Most investment mistakes are not made because of a lack of information. They are made because of the way the human brain is wired to process risk, reward, and uncertainty — patterns that served us well on the savannah and serve us poorly in markets.

Where the biases come from

In 1979 Daniel Kahneman and Amos Tversky published prospect theory, a description of how people actually choose under risk rather than how a textbook says they should. Two of its findings carry most of the weight for investors.

First, people evaluate outcomes as gains and losses from a reference point, not as levels of total wealth. The reference point is usually whatever they started with — the purchase price, last year’s portfolio value, the recent peak.

Second, the value function is steeper for losses than for gains. A loss hurts more than an equivalent gain pleases, so people will take risk to avoid making a loss real that they would never take to secure a gain. This asymmetry, later named loss aversion, is the root from which most of the biases below grow. It is not a flaw in intelligence. It is the default setting of the machinery.

The biases that cost investors the most

Loss aversion. Because a loss weighs more heavily than a gain of the same size, investors hold a losing position to avoid crystallising the loss, and sell a winning one to lock the gain in before it can disappear. Both are the exact opposite of disciplined portfolio management, which asks you to keep what is working and cut what is not.

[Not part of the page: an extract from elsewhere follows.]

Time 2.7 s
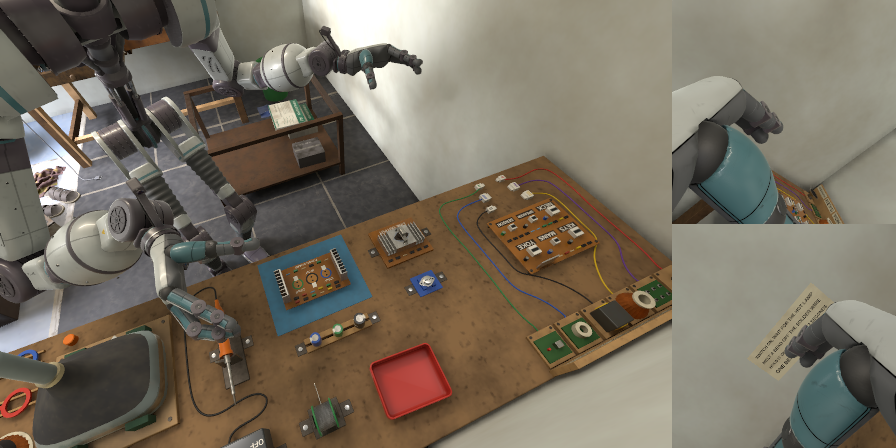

Recency bias. We overweight recent events when forecasting the future — buying after a rally because it feels safe, and selling after a decline because it feels inevitable. Both are usually the wrong decision at the wrong time. The most recent three years of returns are the least representative sample an investor could choose, and the one they most reliably use.

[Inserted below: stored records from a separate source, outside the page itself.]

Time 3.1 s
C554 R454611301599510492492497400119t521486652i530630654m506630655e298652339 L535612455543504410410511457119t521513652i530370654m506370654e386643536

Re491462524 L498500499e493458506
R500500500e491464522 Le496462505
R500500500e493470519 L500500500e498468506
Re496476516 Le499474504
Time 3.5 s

Herding. It is psychologically comfortable to do what everyone else is doing. It is also how bubbles form and how disciplined investors end up buying at the top and selling at the bottom, in step with the crowd. The crowd is not wrong because it is a crowd. It is dangerous because it removes the friction that would otherwise make you check.

Why do investors sell winners and hold losers?

The pattern has a name. Hersh Shefrin and Meir Statman called it the disposition effect in 1985 — the disposition to sell winners too early and ride losers too long — and traced it to loss aversion, regret, mental accounting and weak self-control working together.

Terrance Odean then measured it. Analysing the trading records of 10,000 accounts at a US discount brokerage from 1987 to 1993, he found that a stock that was up was more than 50 percent more likely to be sold on any given day than a stock that was down (1998). The behaviour could not be explained by rebalancing or trading costs. Worse, the winners investors sold went on to outperform the losers they kept. The only month the pattern reversed was December, when tax-loss selling briefly overrode instinct.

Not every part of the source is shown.